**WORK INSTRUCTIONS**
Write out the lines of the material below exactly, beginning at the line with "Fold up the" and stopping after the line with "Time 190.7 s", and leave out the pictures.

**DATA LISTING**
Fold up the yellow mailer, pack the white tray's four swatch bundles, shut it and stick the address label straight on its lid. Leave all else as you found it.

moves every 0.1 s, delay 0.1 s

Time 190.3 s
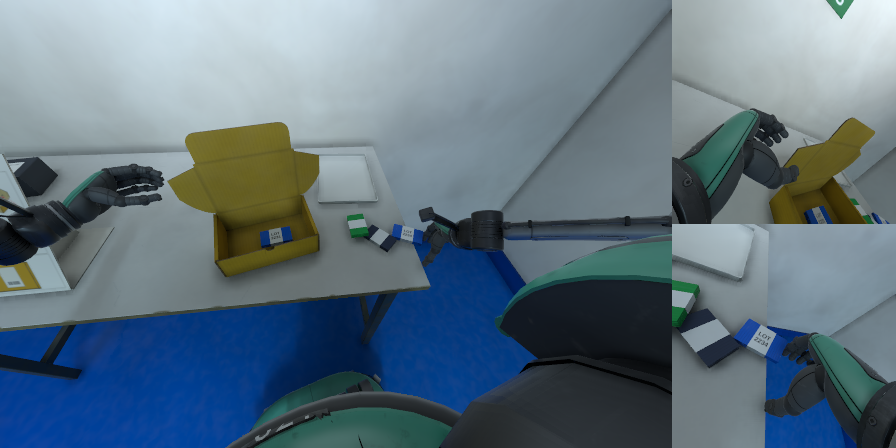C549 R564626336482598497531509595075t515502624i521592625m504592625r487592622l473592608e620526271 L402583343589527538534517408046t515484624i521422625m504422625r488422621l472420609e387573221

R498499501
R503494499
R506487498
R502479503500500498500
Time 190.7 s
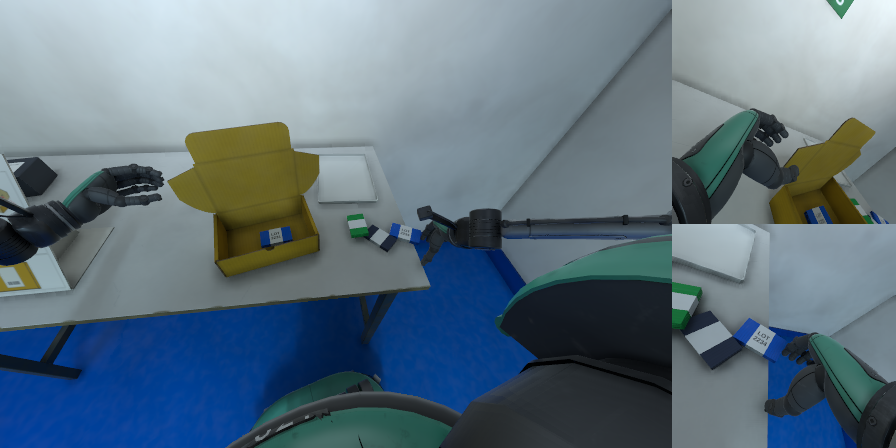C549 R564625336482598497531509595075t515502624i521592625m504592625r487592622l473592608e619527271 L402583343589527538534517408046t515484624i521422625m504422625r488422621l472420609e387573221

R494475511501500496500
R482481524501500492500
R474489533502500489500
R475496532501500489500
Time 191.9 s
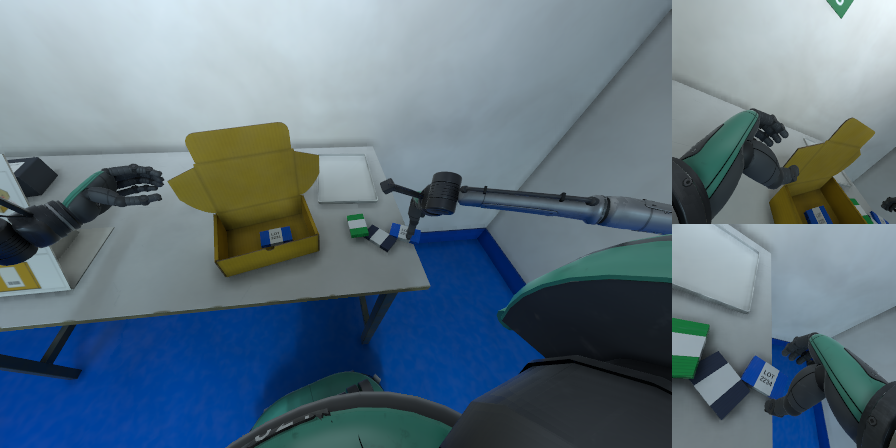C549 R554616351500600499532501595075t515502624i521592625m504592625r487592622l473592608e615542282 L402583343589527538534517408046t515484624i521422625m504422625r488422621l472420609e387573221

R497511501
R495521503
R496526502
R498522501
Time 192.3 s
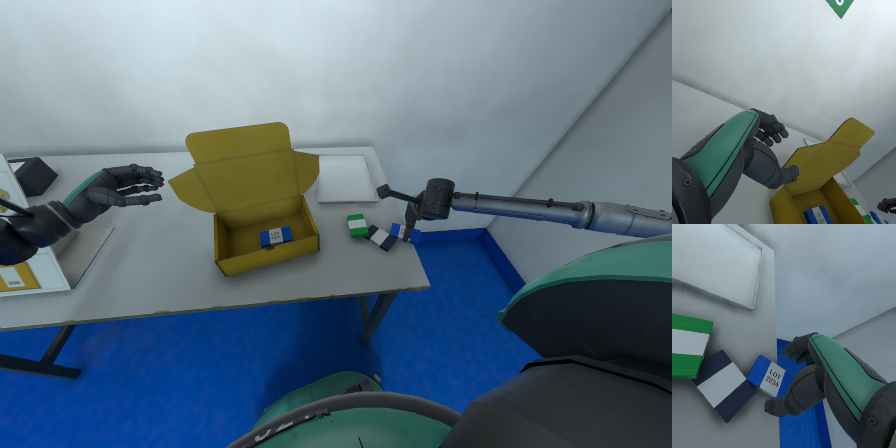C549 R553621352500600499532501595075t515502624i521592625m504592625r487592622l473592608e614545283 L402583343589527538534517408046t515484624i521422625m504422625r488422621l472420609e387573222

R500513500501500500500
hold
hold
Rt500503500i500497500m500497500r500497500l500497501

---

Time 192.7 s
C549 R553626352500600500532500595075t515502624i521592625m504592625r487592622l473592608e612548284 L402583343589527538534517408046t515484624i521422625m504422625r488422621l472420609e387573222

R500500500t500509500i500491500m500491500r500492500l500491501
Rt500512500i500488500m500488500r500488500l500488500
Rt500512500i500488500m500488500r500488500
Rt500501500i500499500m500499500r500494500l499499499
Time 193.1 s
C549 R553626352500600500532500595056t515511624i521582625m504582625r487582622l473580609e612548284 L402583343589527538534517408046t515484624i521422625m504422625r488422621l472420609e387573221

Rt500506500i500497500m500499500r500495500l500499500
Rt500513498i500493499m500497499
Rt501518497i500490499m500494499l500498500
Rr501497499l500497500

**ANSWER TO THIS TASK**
Fold up the yellow mailer, pack the white tray's four swatch bundles, shut it and stick the address label straight on its lid. Leave all else as you found it.

moves every 0.1 s, delay 0.1 s

Time 190.3 s
C549 R564626336482598497531509595075t515502624i521592625m504592625r487592622l473592608e620526271 L402583343589527538534517408046t515484624i521422625m504422625r488422621l472420609e387573221

R498499501
R503494499
R506487498
R502479503500500498500
Time 190.7 s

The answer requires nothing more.